The Czech president, Milos Zeman, has been released from a Prague hospital after being treated for an acute infection and urinary tract infection following a mild form of pneumonia, his office said on Wednesday.
After recovering and resting, Mr. Zeman arrived home on Wednesday night. He will return to work when his doctor tells him it is safe to do so, his office said.
The Czech leader had been admitted to hospital over the weekend after suffering from symptoms of heart and kidney failure, according to the Czech press. He also fell at the presidential palace on June 14, suffering a broken collarbone, from which he has since recovered.
“The president has in the last month suffered acute low blood pressure and acute high blood pressure,” the president’s office said on Tuesday.

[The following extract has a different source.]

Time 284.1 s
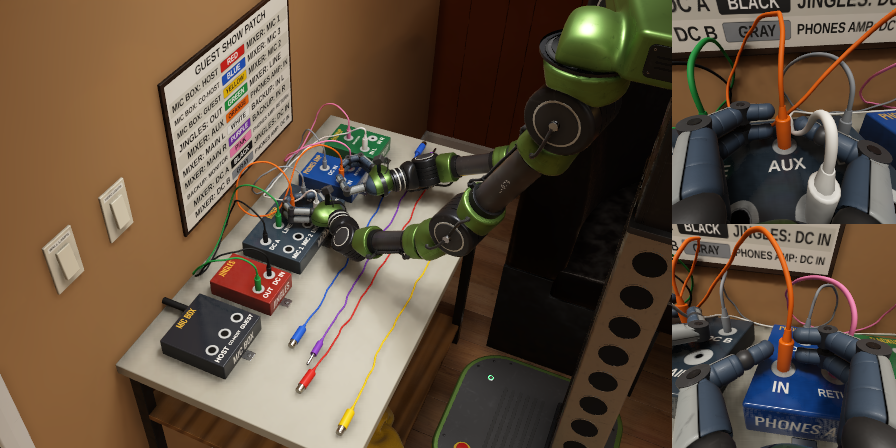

According to Reuters, the president’s doctor, Jan Jirankov, told reporters on Tuesday, “This is not about heart disease, it’s about the kidney’s function. … There is no unexpected news.”
Mr. Zeman’s hospitalization has become a rare occurrence in the country and has prompted ridicule and headlines elsewhere.

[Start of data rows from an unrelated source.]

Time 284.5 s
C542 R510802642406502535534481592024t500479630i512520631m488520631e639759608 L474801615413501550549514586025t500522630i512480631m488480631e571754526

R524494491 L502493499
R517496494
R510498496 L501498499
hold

The Czech Republic’s health and media watchdog were also subjected to a wave of satirical criticism on Wednesday after news broke that the president has been cleared of any wrongdoing in the corruption case against the businessman Vlastimil Jiracek, a close friend of Mr. Zeman.
According to the state-run Prague Broadcasting Network, the president was found innocent, echoing a claim made in a statement by the justice minister, Robert Pelikan, the previous day.

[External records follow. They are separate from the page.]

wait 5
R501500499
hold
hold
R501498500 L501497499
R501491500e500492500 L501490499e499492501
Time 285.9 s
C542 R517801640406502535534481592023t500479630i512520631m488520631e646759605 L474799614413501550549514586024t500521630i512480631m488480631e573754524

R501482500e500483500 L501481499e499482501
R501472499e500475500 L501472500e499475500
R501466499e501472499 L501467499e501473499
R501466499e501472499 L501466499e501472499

The story began when the Prague Broadcasting Network’s Czech news channel Znak broadcast a report claiming that Mr. Zeman had received campaign donations in 2013 from Mr. Jiracek, a businessman who ran unsuccessfully for mayor of Prague.
In response, several local news outlets reported that Czech prosecutors have interviewed Mr. Zeman in the Jiracek case and questioned the president about where the money came from. Mr. Zeman, a known meddler in the affairs of his nation, has staunchly denied that he has done anything wrong, and one of his supporters, Prime Minister Andrej Babis, who is embroiled in his own ongoing corruption scandal, called the arrest a “witch hunt.”
Several observers pointed out that media scrutiny of Mr. Zeman, who has been labeled a hothead by the country’s press, is easy for the country to go after since he is a national leader who lacks political opponents.
However, the results of the probe could prove politically consequential as Mr. Zeman faces increased pressure to resign from Prime Minister Babis, whose Liberal Party heads a minority government that does not have a majority in the country’s lower house of parliament.
Since taking office in 2014, Mr. Zeman has become a popular figure in the country, and his recent weeks’ hospitalization have attracted considerably more attention than the short period of his presidency that followed it.
In fact, he was an institution by 2015, having won his second consecutive five-year term in an election that was widely regarded as undemocratic due to the widespread abstention of voters, many of whom accused the main opposition party, the Social Democrats, of having rigged the polls. Mr. Zeman’s announcement of his intention to seek reelection in 2019 reportedly provoked the surprise resignation of his chief of staff.
An appearance on a television show recently in which he attempted to defend his failure to attend a debate organized by the liberal newspaper Noviny and TV channel CTK brought him even more attention. In one segment, he accused the journalists of racism, threatening to “deliver” them if he missed the debate and suggesting that they were all part of a plot against him.
Czech government officials denounced Mr. Zeman’s remarks.
He has served as president since 2013. However, the country’s constitution prevents him from running again until 2028.